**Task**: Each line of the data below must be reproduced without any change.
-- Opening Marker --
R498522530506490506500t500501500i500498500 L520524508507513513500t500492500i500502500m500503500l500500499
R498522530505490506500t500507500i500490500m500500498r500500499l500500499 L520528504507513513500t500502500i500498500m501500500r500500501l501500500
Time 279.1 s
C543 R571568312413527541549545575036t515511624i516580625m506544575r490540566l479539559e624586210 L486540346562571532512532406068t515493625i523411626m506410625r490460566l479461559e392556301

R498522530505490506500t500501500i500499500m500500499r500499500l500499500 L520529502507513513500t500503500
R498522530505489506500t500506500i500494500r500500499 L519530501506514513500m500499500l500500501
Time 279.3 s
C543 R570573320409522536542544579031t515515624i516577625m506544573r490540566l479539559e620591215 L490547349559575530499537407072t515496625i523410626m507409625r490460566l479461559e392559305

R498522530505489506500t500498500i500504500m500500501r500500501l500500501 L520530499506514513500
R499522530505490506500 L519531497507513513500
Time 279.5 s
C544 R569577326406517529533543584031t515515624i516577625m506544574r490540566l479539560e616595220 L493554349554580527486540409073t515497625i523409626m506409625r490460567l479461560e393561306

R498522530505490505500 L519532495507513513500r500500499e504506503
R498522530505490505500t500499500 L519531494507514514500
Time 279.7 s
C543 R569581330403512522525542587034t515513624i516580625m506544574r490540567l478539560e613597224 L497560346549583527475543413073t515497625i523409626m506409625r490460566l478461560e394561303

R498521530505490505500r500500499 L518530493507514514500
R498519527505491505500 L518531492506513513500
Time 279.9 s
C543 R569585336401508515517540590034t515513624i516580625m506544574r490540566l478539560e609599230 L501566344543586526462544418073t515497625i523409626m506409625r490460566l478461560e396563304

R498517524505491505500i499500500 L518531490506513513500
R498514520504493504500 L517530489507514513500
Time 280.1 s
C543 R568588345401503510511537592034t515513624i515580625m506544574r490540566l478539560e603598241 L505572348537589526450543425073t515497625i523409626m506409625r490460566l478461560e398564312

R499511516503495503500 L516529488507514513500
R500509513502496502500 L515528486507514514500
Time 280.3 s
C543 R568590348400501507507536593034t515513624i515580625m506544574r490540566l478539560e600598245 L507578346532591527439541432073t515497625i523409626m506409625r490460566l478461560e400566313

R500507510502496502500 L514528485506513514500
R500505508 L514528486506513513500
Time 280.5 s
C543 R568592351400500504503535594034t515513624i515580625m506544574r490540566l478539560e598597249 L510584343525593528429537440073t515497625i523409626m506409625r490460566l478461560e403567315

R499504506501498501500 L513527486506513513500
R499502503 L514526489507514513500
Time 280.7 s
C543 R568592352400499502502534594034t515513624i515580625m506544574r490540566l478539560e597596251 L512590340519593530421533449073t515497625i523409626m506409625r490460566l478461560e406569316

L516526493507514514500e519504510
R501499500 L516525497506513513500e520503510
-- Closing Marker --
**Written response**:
R498522530506490506500t500501500i500498500 L520524508507513513500t500492500i500502500m500503500l500500499
R498522530505490506500t500507500i500490500m500500498r500500499l500500499 L520528504507513513500t500502500i500498500m501500500r500500501l501500500
Time 279.1 s
C543 R571568312413527541549545575036t515511624i516580625m506544575r490540566l479539559e624586210 L486540346562571532512532406068t515493625i523411626m506410625r490460566l479461559e392556301

R498522530505490506500t500501500i500499500m500500499r500499500l500499500 L520529502507513513500t500503500
R498522530505489506500t500506500i500494500r500500499 L519530501506514513500m500499500l500500501
Time 279.3 s
C543 R570573320409522536542544579031t515515624i516577625m506544573r490540566l479539559e620591215 L490547349559575530499537407072t515496625i523410626m507409625r490460566l479461559e392559305

R498522530505489506500t500498500i500504500m500500501r500500501l500500501 L520530499506514513500
R499522530505490506500 L519531497507513513500
Time 279.5 s
C544 R569577326406517529533543584031t515515624i516577625m506544574r490540566l479539560e616595220 L493554349554580527486540409073t515497625i523409626m506409625r490460567l479461560e393561306

R498522530505490505500 L519532495507513513500r500500499e504506503
R498522530505490505500t500499500 L519531494507514514500
Time 279.7 s
C543 R569581330403512522525542587034t515513624i516580625m506544574r490540567l478539560e613597224 L497560346549583527475543413073t515497625i523409626m506409625r490460566l478461560e394561303

R498521530505490505500r500500499 L518530493507514514500
R498519527505491505500 L518531492506513513500
Time 279.9 s
C543 R569585336401508515517540590034t515513624i516580625m506544574r490540566l478539560e609599230 L501566344543586526462544418073t515497625i523409626m506409625r490460566l478461560e396563304

R498517524505491505500i499500500 L518531490506513513500
R498514520504493504500 L517530489507514513500
Time 280.1 s
C543 R568588345401503510511537592034t515513624i515580625m506544574r490540566l478539560e603598241 L505572348537589526450543425073t515497625i523409626m506409625r490460566l478461560e398564312

R499511516503495503500 L516529488507514513500
R500509513502496502500 L515528486507514514500
Time 280.3 s
C543 R568590348400501507507536593034t515513624i515580625m506544574r490540566l478539560e600598245 L507578346532591527439541432073t515497625i523409626m506409625r490460566l478461560e400566313

R500507510502496502500 L514528485506513514500
R500505508 L514528486506513513500
Time 280.5 s
C543 R568592351400500504503535594034t515513624i515580625m506544574r490540566l478539560e598597249 L510584343525593528429537440073t515497625i523409626m506409625r490460566l478461560e403567315

R499504506501498501500 L513527486506513513500
R499502503 L514526489507514513500
Time 280.7 s
C543 R568592352400499502502534594034t515513624i515580625m506544574r490540566l478539560e597596251 L512590340519593530421533449073t515497625i523409626m506409625r490460566l478461560e406569316

L516526493507514514500e519504510
R501499500 L516525497506513513500e520503510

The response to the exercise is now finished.